[1/1] freshen_file(): use NULL `times' for implicit current-time
diff mbox series

Message ID 5e95d37d.1c69fb81.2b4ec.ce9f@mx.google.com
State New
Headers show
Series
  • [1/1] freshen_file(): use NULL `times' for implicit current-time
Related show

Commit Message

luciano.rocha@booking.com April 14, 2020, 2:27 p.m. UTC
Update freshen_file() to use a NULL `times', semantically equivalent to
the currently setup, with an explicit `actime' and `modtime' set to the
"current time", but with the advantage that it works with other files
not owned by the current user.

Fixes an issue on shared repos with a split index, where eventually a
user's operation creates a shared index, and another user will later do
an operation that will try to update its freshness, but will instead
raise a warning:
  $ git status
  warning: could not freshen shared index '.git/sharedindex.bd736fa10e0519593fefdb2aec253534470865b2'

Signed-off-by: Luciano Miguel Ferreira Rocha <luciano.rocha@booking.com>
---
 sha1-file.c | 4 +---
 1 file changed, 1 insertion(+), 3 deletions(-)

Comments

Jeff King April 14, 2020, 7:55 p.m. UTC | #1
On Tue, Apr 14, 2020 at 04:27:26PM +0200, luciano.rocha@booking.com wrote:

> Update freshen_file() to use a NULL `times', semantically equivalent to
> the currently setup, with an explicit `actime' and `modtime' set to the
> "current time", but with the advantage that it works with other files
> not owned by the current user.
> 
> Fixes an issue on shared repos with a split index, where eventually a
> user's operation creates a shared index, and another user will later do
> an operation that will try to update its freshness, but will instead
> raise a warning:
>   $ git status
>   warning: could not freshen shared index '.git/sharedindex.bd736fa10e0519593fefdb2aec253534470865b2'

Thanks, this makes sense. And as a bonus, it's less code. ;)

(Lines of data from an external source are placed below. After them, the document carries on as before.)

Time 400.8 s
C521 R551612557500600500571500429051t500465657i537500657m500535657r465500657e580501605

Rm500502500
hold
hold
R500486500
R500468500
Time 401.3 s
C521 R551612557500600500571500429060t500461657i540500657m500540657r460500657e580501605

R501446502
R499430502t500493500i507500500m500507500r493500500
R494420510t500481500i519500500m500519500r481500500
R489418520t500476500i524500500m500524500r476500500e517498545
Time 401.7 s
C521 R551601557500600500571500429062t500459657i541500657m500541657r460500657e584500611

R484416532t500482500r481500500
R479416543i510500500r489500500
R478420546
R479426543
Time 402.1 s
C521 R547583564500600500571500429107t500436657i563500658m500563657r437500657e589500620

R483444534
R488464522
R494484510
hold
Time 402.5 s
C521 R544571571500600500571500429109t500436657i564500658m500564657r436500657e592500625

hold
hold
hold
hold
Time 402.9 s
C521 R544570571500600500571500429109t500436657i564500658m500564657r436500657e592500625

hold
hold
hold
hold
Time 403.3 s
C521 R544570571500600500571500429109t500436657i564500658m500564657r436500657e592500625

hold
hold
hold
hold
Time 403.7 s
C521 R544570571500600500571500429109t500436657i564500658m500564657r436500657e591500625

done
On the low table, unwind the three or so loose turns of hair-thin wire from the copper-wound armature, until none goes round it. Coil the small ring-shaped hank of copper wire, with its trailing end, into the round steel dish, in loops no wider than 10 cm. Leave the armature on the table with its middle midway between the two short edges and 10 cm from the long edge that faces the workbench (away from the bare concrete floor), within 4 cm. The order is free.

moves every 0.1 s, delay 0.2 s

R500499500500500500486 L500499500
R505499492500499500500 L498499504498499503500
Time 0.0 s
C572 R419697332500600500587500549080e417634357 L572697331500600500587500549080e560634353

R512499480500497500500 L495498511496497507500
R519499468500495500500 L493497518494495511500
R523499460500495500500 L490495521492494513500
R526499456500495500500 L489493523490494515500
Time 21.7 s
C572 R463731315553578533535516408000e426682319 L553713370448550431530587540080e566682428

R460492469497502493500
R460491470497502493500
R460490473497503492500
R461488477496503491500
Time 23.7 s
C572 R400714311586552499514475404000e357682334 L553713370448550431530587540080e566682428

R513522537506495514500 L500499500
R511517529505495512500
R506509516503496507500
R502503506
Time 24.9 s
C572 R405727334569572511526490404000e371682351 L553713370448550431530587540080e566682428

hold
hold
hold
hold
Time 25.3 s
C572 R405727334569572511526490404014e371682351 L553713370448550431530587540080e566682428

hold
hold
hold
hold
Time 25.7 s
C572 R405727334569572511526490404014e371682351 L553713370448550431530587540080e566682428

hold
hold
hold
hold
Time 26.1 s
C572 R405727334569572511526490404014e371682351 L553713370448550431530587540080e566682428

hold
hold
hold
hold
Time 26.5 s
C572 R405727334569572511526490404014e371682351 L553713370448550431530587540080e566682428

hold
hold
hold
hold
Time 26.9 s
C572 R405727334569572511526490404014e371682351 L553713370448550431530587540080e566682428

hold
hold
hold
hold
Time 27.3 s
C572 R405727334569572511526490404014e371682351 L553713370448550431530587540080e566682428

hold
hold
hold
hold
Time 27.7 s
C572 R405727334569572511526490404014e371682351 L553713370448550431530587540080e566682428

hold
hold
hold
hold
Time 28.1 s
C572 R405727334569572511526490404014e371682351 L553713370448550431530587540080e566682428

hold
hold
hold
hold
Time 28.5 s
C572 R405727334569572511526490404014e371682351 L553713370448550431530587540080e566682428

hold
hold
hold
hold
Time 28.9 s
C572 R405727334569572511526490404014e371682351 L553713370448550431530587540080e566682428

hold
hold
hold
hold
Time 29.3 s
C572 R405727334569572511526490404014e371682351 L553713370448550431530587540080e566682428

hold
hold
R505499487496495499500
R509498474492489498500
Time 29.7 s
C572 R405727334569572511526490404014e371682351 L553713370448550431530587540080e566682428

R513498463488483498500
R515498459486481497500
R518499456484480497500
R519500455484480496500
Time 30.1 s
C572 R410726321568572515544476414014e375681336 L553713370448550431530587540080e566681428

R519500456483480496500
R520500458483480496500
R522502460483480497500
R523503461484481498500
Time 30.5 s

I don't recall having any particular reason not to use NULL in the
original (I may simply not have been aware it was an option), and I
can't find any discussion either way.

One observation:

>  static int freshen_file(const char *fn)
>  {
> -	struct utimbuf t;
> -	t.actime = t.modtime = time(NULL);
> -	return !utime(fn, &t);
> +	return !utime(fn, NULL);
>  }

The old code was setting the time based on the system time from time().
We've occasionally hit cases where the filesystem time and the system
time do not match exactly (this might be true on an NFS mount, for
example).

It's not clear to me whether utime(NULL) would be using the system or
filesystem time in such a case. If the former, then there's no change in
behavior. If the latter, I'd argue that it's probably an _improvement_,
since we're simulating the case that we wrote a new file with a new
mtime.

-Peff
luciano.rocha@booking.com April 15, 2020, 9:09 a.m. UTC | #2
On Tue, Apr 14, 2020 at 03:55:35PM -0400, Jeff King wrote:
> On Tue, Apr 14, 2020 at 04:27:26PM +0200, luciano.rocha@booking.com wrote:
> 
> > Update freshen_file() to use a NULL `times', semantically equivalent to
> > the currently setup, with an explicit `actime' and `modtime' set to the
> > "current time", but with the advantage that it works with other files
> > not owned by the current user.
> > 
> > Fixes an issue on shared repos with a split index, where eventually a
> > user's operation creates a shared index, and another user will later do
> > an operation that will try to update its freshness, but will instead
> > raise a warning:
> >   $ git status
> >   warning: could not freshen shared index '.git/sharedindex.bd736fa10e0519593fefdb2aec253534470865b2'
> 
> Thanks, this makes sense. And as a bonus, it's less code. ;)
> 
> I don't recall having any particular reason not to use NULL in the
> original (I may simply not have been aware it was an option), and I
> can't find any discussion either way.
> 
> One observation:
> 
> >  static int freshen_file(const char *fn)
> >  {
> > -	struct utimbuf t;
> > -	t.actime = t.modtime = time(NULL);
> > -	return !utime(fn, &t);
> > +	return !utime(fn, NULL);
> >  }
> 
> The old code was setting the time based on the system time from time().
> We've occasionally hit cases where the filesystem time and the system
> time do not match exactly (this might be true on an NFS mount, for
> example).
> 
> It's not clear to me whether utime(NULL) would be using the system or
> filesystem time in such a case. If the former, then there's no change in
> behavior. If the latter, I'd argue that it's probably an _improvement_,
> since we're simulating the case that we wrote a new file with a new
> mtime.

I'm not that familiar with kernel code, so can't say for sure. From a
cursory look, it doesn't seem like it uses the remote server's time.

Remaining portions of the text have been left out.